You invested in an embroidery machine and all of the supplies that go with it. Being nervous is understandable, but what is the worst thing that can happen? Really. You may have to throw a project out and start over. Have you ever counted how many pies you baked before one turned out perfect? Even mistakes provide opportunities for learning.
When Thomas Edison was developing the light bulb, he had plenty of outcomes that could be considered unsuccessful. "I have not failed,” he said. “I've just found 10,000 ways that won't work." Learning is a cumulative process. The more you do something, the easier it gets (and the better you become).
- Make time
In order to learn, you must research and practice. Allow yourself time to spend on embroidery. Block out time that you can dedicate to machine embroidery, whether that time is spent sewing, reading or taking classes. It may seem like a luxury, but you are worth it!
- Start small
One of the biggest ways to sabotage yourself is to start off with a project that is not rated for novices or beginners. Start small and easy then progress to more challenging techniques as your skills (and confidence) grow.
- Take notes
Make your own “recipes” for machine embroidery. Get a journal, binder or notebook and keep notes on your embroidery projects. Document the stabilizer used, thread types and colors, fabric type/blend, any machine adjustments made and anything else that may help you either replicate or improve the design next time. Better yet, include a photo.
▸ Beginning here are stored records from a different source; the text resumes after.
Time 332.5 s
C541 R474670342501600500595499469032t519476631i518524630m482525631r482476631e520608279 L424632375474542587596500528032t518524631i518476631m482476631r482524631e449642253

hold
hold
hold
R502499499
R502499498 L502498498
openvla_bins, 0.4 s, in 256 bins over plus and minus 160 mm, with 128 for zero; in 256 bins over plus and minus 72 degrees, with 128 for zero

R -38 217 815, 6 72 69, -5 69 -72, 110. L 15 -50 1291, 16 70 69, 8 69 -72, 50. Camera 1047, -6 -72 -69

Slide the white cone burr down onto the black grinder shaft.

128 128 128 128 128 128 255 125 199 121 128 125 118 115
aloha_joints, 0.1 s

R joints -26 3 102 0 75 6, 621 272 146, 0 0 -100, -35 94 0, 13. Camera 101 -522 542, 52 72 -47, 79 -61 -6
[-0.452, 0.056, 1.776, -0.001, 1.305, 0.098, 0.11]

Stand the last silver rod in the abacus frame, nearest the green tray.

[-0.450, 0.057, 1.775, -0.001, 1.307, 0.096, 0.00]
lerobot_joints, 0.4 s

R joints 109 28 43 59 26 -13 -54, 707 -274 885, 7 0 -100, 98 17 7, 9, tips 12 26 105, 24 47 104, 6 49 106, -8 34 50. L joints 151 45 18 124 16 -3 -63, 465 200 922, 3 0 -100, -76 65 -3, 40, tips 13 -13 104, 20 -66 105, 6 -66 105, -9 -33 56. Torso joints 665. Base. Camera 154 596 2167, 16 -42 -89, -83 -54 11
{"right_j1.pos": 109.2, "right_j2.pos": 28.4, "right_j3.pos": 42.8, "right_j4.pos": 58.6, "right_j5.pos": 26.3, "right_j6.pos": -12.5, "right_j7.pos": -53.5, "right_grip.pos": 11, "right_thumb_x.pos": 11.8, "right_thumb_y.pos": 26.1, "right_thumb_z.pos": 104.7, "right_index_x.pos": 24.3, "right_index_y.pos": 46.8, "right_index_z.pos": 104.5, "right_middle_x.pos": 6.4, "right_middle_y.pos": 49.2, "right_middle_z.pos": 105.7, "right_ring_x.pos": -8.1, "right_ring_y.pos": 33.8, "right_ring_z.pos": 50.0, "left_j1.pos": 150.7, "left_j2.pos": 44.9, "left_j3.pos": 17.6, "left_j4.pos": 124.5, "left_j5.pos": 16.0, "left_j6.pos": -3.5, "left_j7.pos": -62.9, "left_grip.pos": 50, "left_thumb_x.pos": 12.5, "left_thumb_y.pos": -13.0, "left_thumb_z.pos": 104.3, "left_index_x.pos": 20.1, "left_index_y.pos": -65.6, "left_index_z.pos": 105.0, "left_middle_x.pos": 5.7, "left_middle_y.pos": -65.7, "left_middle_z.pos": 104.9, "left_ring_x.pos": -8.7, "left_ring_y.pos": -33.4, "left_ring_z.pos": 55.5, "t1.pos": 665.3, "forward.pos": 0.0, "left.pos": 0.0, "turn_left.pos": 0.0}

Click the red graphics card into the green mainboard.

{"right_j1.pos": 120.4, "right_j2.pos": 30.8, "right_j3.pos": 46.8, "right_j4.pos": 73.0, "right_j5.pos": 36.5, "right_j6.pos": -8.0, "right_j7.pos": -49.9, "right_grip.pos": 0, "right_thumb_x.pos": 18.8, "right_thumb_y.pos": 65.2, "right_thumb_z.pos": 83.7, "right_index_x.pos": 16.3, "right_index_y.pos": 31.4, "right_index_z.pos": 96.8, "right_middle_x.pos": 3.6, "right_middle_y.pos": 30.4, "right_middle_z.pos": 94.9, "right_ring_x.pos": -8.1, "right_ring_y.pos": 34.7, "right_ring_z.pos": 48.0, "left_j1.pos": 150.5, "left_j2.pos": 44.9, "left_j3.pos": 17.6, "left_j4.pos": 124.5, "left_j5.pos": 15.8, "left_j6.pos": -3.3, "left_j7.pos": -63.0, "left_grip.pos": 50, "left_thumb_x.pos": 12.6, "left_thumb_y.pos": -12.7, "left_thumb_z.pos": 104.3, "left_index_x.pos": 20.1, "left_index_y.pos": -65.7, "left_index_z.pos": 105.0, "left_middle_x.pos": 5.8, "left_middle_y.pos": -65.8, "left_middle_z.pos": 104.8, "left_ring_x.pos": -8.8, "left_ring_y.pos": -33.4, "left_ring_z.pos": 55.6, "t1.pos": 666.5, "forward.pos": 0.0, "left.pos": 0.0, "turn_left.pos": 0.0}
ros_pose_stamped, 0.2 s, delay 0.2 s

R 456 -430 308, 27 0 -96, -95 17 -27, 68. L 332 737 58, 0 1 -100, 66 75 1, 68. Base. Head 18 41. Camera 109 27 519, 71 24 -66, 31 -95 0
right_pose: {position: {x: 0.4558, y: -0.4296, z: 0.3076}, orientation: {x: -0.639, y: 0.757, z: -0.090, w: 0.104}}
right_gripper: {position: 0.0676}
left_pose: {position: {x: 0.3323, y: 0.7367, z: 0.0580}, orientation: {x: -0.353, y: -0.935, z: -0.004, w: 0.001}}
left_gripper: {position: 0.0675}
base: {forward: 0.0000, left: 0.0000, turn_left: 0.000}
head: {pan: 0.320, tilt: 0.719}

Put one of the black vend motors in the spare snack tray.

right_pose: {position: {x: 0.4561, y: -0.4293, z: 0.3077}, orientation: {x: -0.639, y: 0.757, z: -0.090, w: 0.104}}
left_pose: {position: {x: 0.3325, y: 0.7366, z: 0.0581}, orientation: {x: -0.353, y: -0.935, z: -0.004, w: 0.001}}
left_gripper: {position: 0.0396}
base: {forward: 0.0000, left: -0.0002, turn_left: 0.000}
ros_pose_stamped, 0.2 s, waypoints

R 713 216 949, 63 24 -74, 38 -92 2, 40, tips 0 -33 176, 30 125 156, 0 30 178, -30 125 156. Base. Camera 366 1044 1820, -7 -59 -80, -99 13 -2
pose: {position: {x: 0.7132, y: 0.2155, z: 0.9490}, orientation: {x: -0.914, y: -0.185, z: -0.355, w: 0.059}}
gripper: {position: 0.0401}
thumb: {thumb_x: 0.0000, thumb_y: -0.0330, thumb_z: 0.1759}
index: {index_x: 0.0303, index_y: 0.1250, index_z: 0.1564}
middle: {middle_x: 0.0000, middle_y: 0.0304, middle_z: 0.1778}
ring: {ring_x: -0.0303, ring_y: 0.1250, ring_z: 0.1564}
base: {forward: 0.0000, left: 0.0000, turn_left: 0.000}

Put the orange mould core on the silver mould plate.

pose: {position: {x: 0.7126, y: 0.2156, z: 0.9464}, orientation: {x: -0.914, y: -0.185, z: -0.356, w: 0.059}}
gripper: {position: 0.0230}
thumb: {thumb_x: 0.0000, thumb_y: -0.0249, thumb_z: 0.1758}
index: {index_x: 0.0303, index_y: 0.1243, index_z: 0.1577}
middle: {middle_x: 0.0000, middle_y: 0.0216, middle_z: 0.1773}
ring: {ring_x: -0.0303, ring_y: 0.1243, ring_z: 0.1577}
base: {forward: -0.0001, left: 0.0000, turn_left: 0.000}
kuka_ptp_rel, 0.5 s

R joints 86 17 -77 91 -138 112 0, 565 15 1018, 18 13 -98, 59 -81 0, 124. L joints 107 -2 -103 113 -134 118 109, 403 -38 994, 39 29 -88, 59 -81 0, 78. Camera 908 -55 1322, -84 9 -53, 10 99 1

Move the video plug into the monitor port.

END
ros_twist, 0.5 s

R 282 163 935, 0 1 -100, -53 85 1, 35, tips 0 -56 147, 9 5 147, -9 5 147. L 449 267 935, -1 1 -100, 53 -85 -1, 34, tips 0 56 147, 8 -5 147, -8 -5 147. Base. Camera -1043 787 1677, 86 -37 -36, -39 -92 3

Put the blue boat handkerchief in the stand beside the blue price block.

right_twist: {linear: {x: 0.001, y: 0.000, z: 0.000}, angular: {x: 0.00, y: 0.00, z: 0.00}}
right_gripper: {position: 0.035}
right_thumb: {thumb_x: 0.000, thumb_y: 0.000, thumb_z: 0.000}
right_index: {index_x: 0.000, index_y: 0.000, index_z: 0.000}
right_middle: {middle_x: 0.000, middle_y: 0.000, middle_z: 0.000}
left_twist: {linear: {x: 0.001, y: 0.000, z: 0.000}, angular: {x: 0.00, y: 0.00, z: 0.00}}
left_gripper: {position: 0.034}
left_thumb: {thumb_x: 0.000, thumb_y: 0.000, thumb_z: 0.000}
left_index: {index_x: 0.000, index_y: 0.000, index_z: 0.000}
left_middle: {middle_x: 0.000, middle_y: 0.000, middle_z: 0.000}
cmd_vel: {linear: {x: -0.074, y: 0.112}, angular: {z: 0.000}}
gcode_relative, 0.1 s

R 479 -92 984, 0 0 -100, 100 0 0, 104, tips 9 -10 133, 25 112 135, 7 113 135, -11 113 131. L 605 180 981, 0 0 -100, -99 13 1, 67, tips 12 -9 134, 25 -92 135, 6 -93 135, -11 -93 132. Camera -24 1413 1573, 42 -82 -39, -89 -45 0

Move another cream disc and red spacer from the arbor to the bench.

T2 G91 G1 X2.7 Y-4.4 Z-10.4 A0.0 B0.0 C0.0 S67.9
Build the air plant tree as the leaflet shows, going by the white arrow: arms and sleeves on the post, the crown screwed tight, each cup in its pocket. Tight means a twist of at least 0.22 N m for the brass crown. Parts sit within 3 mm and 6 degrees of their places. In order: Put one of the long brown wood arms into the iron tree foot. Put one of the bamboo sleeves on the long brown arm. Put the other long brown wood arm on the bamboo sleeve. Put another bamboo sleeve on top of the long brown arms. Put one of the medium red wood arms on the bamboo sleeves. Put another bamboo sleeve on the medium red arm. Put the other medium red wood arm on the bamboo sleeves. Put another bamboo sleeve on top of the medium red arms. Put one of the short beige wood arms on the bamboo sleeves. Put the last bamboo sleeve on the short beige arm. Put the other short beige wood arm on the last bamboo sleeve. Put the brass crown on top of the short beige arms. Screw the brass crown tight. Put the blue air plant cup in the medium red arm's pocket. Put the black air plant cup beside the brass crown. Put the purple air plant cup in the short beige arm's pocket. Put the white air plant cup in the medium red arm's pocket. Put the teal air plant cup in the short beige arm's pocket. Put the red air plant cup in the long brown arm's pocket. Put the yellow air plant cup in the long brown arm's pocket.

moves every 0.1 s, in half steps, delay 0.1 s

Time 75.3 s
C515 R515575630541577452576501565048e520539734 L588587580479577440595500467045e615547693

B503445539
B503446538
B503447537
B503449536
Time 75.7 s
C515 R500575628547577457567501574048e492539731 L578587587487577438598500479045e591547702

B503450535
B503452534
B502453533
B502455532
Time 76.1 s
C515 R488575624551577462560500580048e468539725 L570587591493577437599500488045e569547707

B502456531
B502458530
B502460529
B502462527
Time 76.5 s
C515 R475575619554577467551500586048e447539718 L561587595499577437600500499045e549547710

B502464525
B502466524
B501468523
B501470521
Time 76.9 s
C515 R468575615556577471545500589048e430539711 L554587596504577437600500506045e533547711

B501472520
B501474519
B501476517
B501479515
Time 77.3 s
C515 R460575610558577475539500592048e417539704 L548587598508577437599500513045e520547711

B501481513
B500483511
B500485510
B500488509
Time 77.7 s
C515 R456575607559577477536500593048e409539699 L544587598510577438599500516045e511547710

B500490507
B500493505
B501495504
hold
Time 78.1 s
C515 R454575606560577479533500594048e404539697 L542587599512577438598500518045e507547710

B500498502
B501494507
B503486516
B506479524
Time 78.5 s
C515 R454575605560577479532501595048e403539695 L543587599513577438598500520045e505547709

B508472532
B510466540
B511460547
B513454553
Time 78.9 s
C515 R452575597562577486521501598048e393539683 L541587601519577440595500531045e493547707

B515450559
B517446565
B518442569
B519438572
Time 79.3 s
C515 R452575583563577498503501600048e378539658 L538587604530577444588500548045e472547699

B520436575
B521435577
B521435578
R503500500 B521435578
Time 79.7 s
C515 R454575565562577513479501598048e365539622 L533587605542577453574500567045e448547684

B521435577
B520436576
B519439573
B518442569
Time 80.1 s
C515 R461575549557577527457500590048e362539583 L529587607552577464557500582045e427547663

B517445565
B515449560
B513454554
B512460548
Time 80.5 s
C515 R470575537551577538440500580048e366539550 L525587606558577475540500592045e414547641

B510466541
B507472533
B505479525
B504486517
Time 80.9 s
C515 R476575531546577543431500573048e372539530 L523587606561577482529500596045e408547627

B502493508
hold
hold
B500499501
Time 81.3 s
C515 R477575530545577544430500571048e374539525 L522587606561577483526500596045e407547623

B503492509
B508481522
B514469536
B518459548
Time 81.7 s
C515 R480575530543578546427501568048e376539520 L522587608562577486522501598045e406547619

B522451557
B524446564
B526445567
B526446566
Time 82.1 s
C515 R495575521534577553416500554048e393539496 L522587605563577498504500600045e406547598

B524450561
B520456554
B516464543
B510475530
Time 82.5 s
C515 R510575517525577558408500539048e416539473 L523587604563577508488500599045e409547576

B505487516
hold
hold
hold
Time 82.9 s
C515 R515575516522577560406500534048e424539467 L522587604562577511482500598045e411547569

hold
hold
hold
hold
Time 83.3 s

- Don’t buy every gimmick and gadget out there
It is easy to get carried away by the excitement and spend a lot of money on things that really are not necessary. All you need to get started is a machine/hoop, scissors, thread, fabric, stabilizer and a design. Get some stitching time under your belt and do some research before investing in extras.
- Be organized
Everyone is busy, but a well-organized, dedicated sewing area makes the time you do spend on embroidery more pleasant and productive. That does not mean you should build an additional room on your home. Even if you use a closet, it helps to have an area where you can sew and walk away without having to put everything away. It is not entirely impossible to sew at the dining room table, but the fun leaves when you have to drag everything out and put everything away each time you want to embroider.
- Test stitch
There are so many variables that the same design will stitch out differently depending on the digitizer, stabilizer, fabric, needle and thread used. Design files can become corrupted during download and even during conversion. Avoid problems by taking the time to test stitch designs on a similar fabric before embroidering the actual piece.
- Be fearless
After some practice, try something new. There are plenty of free designs out there. Think appliqué, cut work, or freestanding lace. At least, try it!